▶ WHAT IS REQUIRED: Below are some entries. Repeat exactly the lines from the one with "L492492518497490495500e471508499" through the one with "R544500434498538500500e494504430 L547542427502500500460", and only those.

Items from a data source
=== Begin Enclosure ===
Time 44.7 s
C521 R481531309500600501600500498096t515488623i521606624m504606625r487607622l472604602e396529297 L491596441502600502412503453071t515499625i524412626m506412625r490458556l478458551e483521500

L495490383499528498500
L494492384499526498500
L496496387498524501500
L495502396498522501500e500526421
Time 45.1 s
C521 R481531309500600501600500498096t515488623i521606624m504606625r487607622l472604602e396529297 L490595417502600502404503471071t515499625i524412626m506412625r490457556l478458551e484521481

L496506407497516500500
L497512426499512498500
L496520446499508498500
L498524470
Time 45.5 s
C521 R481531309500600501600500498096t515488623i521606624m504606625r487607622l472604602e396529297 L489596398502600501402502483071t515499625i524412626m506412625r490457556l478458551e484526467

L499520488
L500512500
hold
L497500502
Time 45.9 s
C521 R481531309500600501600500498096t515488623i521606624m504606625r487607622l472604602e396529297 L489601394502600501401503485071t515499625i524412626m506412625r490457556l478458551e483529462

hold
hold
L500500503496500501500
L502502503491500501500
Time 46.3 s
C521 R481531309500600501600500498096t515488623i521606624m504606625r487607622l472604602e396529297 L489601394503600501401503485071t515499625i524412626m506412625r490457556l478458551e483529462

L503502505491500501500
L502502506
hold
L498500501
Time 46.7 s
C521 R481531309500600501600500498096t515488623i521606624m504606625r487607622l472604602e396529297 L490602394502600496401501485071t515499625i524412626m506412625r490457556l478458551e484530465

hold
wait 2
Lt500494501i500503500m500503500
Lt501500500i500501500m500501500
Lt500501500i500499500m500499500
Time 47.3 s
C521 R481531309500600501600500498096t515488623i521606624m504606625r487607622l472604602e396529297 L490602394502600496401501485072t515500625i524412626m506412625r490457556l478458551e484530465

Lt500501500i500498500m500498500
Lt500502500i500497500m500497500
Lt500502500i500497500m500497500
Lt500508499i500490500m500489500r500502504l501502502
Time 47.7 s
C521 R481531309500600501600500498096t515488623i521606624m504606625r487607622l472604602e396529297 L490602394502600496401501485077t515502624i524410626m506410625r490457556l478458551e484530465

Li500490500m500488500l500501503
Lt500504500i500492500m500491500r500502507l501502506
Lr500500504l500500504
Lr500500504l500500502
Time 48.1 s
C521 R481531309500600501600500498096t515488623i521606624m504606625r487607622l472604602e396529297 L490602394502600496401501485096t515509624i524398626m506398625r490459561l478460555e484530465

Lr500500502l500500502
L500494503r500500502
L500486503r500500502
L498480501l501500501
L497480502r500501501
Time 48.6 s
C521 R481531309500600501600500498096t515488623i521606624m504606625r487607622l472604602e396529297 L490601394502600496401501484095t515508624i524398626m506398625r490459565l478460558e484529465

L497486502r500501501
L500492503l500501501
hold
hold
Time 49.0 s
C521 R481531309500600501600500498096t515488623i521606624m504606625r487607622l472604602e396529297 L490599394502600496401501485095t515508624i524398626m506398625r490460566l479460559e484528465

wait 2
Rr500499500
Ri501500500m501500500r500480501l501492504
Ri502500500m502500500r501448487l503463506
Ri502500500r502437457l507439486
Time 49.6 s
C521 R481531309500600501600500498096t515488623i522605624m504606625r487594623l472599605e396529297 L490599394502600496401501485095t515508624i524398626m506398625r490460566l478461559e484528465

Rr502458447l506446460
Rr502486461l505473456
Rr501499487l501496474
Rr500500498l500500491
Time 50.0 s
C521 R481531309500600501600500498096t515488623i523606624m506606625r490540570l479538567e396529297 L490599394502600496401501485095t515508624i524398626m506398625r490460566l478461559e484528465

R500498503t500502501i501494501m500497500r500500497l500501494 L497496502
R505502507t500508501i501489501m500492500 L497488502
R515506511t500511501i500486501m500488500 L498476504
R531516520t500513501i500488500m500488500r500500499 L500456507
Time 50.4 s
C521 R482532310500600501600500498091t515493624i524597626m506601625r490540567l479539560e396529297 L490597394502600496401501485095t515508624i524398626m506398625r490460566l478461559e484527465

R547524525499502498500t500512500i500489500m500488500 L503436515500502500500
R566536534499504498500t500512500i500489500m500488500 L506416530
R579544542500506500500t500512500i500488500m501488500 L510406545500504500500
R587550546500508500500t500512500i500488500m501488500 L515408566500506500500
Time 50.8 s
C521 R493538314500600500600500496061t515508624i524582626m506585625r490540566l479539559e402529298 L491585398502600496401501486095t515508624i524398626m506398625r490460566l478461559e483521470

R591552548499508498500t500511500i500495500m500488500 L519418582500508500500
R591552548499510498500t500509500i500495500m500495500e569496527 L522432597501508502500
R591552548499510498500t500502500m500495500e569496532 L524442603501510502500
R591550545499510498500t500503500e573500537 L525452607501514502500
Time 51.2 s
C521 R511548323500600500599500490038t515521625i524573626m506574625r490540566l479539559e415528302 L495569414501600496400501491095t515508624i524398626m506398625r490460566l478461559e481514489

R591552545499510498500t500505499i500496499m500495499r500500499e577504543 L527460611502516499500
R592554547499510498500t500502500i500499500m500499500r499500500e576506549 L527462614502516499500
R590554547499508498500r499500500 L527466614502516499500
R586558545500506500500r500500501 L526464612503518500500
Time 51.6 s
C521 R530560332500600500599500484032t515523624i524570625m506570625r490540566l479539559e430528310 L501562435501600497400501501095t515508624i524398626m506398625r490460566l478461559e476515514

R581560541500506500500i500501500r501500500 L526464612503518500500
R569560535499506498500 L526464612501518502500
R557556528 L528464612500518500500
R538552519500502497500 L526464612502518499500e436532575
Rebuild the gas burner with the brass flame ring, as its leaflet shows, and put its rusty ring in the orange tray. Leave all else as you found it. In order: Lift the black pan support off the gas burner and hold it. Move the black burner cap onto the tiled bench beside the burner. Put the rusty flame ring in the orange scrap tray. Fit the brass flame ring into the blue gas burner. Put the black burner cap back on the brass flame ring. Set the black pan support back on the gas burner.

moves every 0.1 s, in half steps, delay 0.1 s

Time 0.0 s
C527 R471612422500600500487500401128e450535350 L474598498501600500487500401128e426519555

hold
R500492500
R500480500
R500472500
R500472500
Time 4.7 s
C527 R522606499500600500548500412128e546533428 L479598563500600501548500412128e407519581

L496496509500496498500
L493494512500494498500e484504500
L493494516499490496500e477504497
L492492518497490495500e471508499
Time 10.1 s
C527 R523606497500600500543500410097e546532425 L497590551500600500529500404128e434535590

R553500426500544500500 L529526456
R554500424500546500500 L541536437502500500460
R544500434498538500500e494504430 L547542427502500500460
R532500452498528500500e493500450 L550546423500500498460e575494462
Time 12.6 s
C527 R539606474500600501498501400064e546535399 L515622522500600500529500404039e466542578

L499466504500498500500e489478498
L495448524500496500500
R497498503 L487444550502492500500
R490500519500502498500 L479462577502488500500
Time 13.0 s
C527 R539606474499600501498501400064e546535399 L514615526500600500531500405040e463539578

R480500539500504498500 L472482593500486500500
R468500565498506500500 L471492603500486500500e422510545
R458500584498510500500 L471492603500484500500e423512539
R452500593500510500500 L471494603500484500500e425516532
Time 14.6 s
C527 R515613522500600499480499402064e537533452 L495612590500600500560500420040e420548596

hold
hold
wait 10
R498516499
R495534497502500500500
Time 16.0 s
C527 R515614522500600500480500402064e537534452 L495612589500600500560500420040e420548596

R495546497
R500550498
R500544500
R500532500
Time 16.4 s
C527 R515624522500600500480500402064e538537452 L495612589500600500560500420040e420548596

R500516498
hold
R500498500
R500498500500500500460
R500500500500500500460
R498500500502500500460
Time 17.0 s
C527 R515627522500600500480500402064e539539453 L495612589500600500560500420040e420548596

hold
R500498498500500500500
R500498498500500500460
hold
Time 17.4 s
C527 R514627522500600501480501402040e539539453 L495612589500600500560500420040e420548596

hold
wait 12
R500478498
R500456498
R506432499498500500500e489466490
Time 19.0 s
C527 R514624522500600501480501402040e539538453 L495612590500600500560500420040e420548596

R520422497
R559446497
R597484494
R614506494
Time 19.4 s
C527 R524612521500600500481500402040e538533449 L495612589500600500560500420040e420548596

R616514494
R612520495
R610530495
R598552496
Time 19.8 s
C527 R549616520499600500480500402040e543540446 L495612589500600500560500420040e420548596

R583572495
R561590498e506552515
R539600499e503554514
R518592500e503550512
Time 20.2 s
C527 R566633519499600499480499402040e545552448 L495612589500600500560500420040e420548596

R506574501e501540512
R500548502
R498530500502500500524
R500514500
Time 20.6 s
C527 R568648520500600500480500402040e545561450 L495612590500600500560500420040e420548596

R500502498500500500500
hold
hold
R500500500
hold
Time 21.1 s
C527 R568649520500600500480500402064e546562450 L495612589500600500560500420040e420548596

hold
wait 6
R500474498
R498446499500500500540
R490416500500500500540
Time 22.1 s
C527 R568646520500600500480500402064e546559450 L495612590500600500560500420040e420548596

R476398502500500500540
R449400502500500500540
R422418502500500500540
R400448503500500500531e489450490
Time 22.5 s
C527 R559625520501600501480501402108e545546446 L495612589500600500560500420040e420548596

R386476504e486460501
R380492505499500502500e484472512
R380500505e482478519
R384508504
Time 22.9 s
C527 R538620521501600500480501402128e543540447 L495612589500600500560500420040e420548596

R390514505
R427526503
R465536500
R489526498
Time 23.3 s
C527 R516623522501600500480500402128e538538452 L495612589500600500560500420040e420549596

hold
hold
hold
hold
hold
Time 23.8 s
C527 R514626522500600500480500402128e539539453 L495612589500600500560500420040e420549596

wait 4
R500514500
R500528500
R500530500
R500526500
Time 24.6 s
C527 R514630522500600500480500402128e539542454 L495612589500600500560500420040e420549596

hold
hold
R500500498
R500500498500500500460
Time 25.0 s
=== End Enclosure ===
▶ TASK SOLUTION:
L492492518497490495500e471508499
Time 10.1 s
C527 R523606497500600500543500410097e546532425 L497590551500600500529500404128e434535590

R553500426500544500500 L529526456
R554500424500546500500 L541536437502500500460
R544500434498538500500e494504430 L547542427502500500460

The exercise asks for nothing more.